Notwithstanding the foregoing, a party may disclose Confidential Information if, to the extent that and in the manner that it becomes legally obligated to do so pursuant to a valid and enforceable order of a court of competent jurisdiction or other governmental authority having jurisdiction, provided that the disclosing party provides the owner of the Confidential Information reasonable notice prior to disclosing in order to give such owner the opportunity to quash or appeal such order or to obtain a protective order with respect thereto.
The parties acknowledge that some or all of the Confidential Information derives independent economic value, actual or potential, from not being generally known to, and not being readily ascertainable by proper means by, other persons who can obtain economic value from its disclosure or use.
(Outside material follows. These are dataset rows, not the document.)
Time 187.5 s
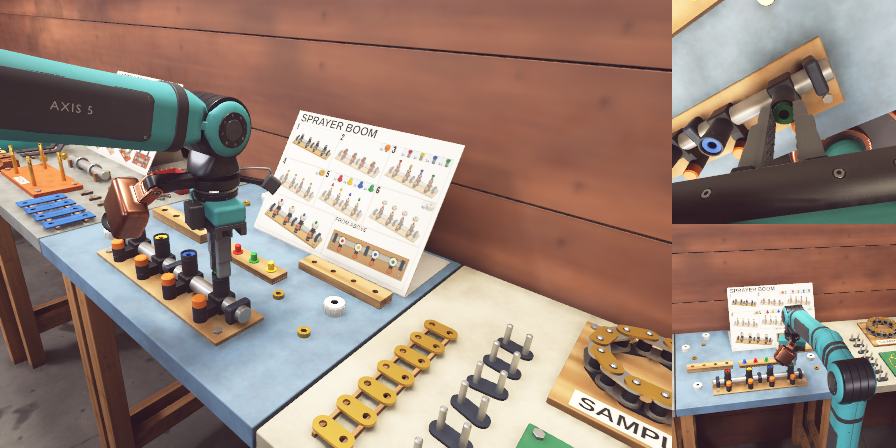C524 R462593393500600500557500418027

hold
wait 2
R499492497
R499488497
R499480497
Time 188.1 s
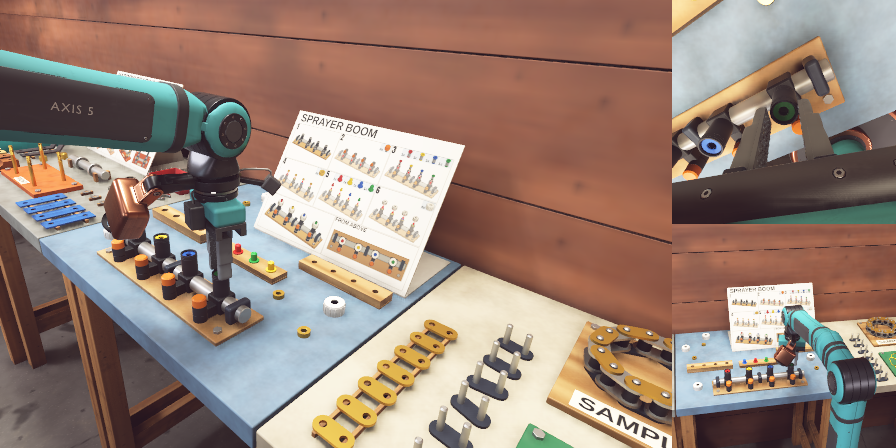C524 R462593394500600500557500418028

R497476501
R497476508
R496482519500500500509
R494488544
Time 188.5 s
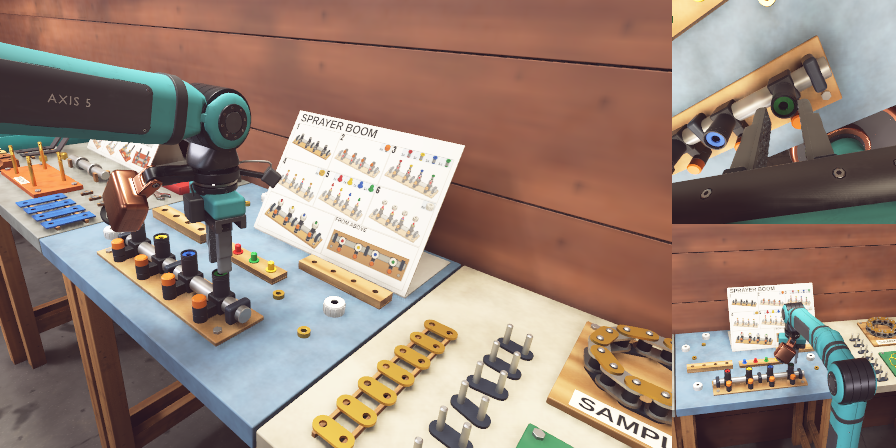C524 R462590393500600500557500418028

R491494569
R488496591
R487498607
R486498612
The parties also acknowledge and agree that the covenants contained in this Agreement are essential to protect the goodwill and operations of parties, and that any publication or disclosure of Confidential Information to others may cause immediate and irreparable harm to the parties and that parties shall be entitled to injunctive relief or any other remedies to which it is entitled under law or equity.
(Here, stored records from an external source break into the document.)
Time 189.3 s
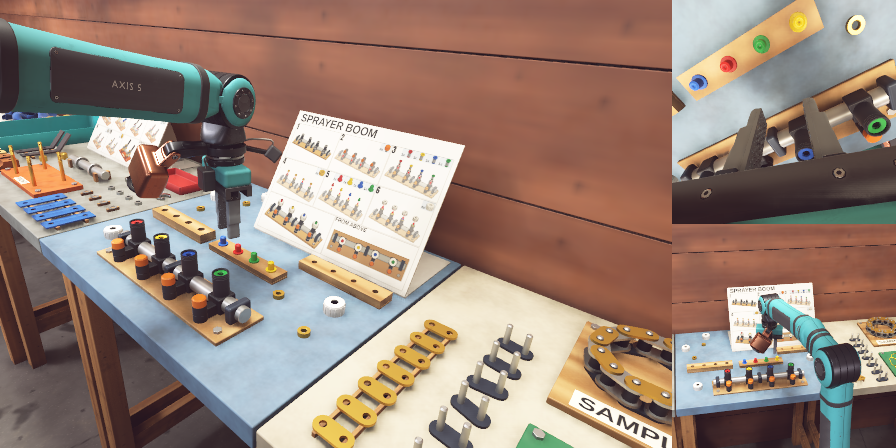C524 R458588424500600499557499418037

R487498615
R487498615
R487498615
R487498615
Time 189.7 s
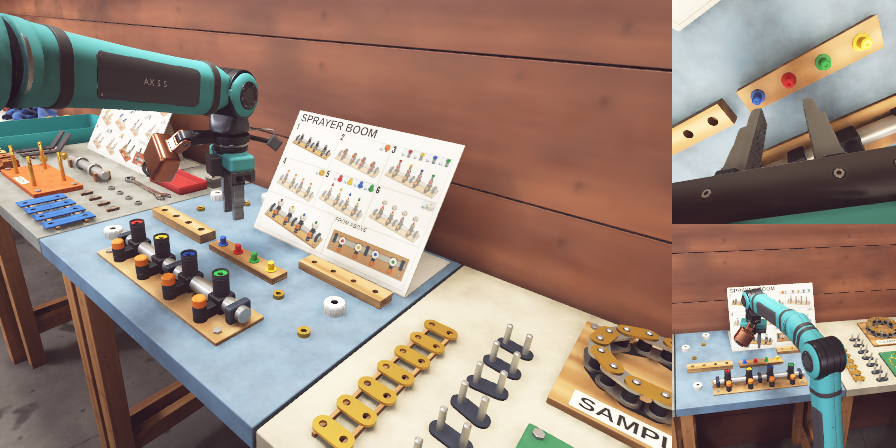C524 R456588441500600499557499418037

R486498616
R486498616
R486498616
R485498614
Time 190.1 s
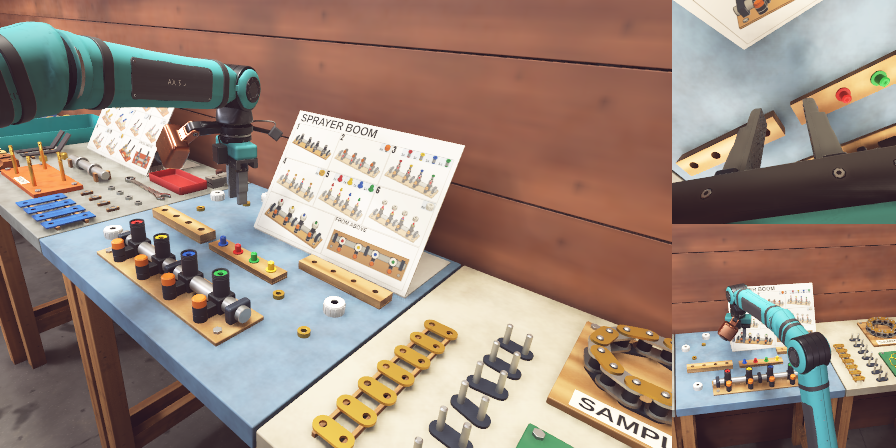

12. For the duration of this Agreement and for two years thereafter, KS will not, directly or indirectly, for himself or as a partner, limited partner, member (e.g., of a limited liability company), officer, director, employee, agent, associate, or consultant, work for, engage in, carry on, or permit such party’s name to be used by companies developing mobile games whose gameplay includes, or is substantially similar to (i) driving, (ii) parking, (iii) block puzzles, (iv) tossing, (v) word puzzles, (vi) movies, (vii) television shows, (viii) songs, (ix) sketches, (x) pictures, (xi) brands, (xii) animal simulations and/or the gameplay of the New Category Tapinator Games. Each party expressly acknowledges and agrees to the reasonableness and enforceability of this covenant not to compete, and that this covenant by each party is a material inducement to the Company to enter into this Agreement.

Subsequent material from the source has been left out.